HF to GGUF conversion
After training finished we convert this HF format into GGUF in order to run it using LMStudio.
# get github.com/ggml-org/llama.cpp.git
# initialize venv and install libraries
python convert_hf_to_gguf.py ../rt/model/checkpoint-x/ --outfile ../rt/model/checkpoint-x-gguf
However it is recommended only do this after test questions gives any good results.
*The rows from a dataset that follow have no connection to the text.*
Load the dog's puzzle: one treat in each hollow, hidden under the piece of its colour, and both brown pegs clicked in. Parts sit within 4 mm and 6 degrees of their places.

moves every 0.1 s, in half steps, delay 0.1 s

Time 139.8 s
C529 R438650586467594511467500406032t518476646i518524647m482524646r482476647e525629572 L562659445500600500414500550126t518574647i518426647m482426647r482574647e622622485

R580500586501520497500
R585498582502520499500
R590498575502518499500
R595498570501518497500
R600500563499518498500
Otherwise it will be pointless.
Running a training session
During the training session we may observe:
{'loss': 26.942, 'grad_norm': 204.8477783203125, 'learning_rate': 1.923076923076923e-05, 'epoch': 0.16}
{'loss': 17.2971, 'grad_norm': 62.03092956542969, 'learning_rate': 3.846153846153846e-05, 'epoch': 0.31}
{'loss': 16.1831, 'grad_norm': 55.732086181640625, 'learning_rate': 4.99613632163459e-05, 'epoch': 0.47}
{'loss': 15.3985, 'grad_norm': 52.239620208740234, 'learning_rate': 4.952806974561518e-05, 'epoch': 0.63}
{'loss': 14.6101, 'grad_norm': 47.203189849853516, 'learning_rate': 4.862157403595598e-05, 'epoch': 0.79}
20% | 50/252 [10:00<28:39, 8.51s/it]
{'eval_loss': 1.1458975076675415, 'eval_runtime': 10.0881, 'eval_samples_per_second': 16.852, 'eval_steps_per_second': 2.181, 'epoch': 0.79}
{'loss': 13.5673, 'grad_norm': 40.04380416870117, 'learning_rate': 4.7259364450857096e-05, 'epoch': 0.94}
{'loss': 10.3291, 'grad_norm': 40.06776428222656, 'learning_rate': 4.5467721110696685e-05, 'epoch': 1.11}
{'loss': 8.4045, 'grad_norm': 33.435096740722656, 'learning_rate': 4.3281208889462715e-05, 'epoch': 1.27}
{'loss': 8.2388, 'grad_norm': 40.08720779418945, 'learning_rate': 4.0742010579737855e-05, 'epoch': 1.42}
{'loss': 8.0016, 'grad_norm': 34.05099105834961, 'learning_rate': 3.7899113090712526e-05, 'epoch': 1.58}
40% | 100/252 [18:07<21:10, 8.36s/it]
{'eval_loss': 1.0009825229644775, 'eval_runtime': 27.7629, 'eval_samples_per_second': 6.123, 'eval_steps_per_second': 0.792, 'epoch': 1.58}
{'loss': 7.9294, 'grad_norm': 36.029380798339844, 'learning_rate': 3.4807362379317025e-05, 'epoch': 1.74}
{'loss': 7.7119, 'grad_norm': 33.554954528808594, 'learning_rate': 3.1526405346999946e-05, 'epoch': 1.9}
50% | 126/252 [24:58<19:44, 9.40s/it]
{'loss': 6.2079, 'grad_norm': 26.597759246826172, 'learning_rate': 2.8119539115370218e-05, 'epoch': 2.06}
{'loss': 3.6895, 'grad_norm': 36.123207092285156, 'learning_rate': 2.4652489880792128e-05, 'epoch': 2.22}
{'loss': 3.7563, 'grad_norm': 24.915979385375977, 'learning_rate': 2.1192144906604876e-05, 'epoch': 2.38}
60% | 150/252 [31:57<24:00, 14.12s/it]
...
On my Mac Studio M2 Ultra with 64GB of RAM it takes from 55 up to 60GB or memory to run a training session:

Not sure if it just fit or shinks down a little bit just to fit exactly within mu memory limits.
Finally:
{'eval_loss': 1.0670475959777832, 'eval_runtime': 31.049, 'eval_samples_per_second': 5.475, 'eval_steps_per_second': 0.709, 'epoch': 3.96}
{'train_runtime': 4371.782, 'train_samples_per_second': 1.398, 'train_steps_per_second': 0.058, 'train_loss': 7.671164320574866, 'epoch': 3.99}
Conversion
If after test questions we would decide that current weights are capable then we can conver HF format into GGUF two checkpoints, checkpoint-200 and checkpoint-252 as well as some other files like vocab and tokenizer:
added_tokens.json
checkpoint-200
checkpoint-252
merges.txt
runs
special_tokens_map.json
tokenizer.json
tokenizer_config.json
vocab.json
Single checkpoint:

We need to copy tokenizer from base model path into checkpoint path:
cp tokenizer.json checkpoint-252
and then run conversion:
python convert_hf_to_gguf.py ../rt/model/checkpoint-252 --outfile ../rt/model/checkpoint-252-gguf
Judge the quality yourself, especially comparing to LORA trainings. In my personal opinion full fine-tuning requires much higher level of expertise than just training a subset of full model.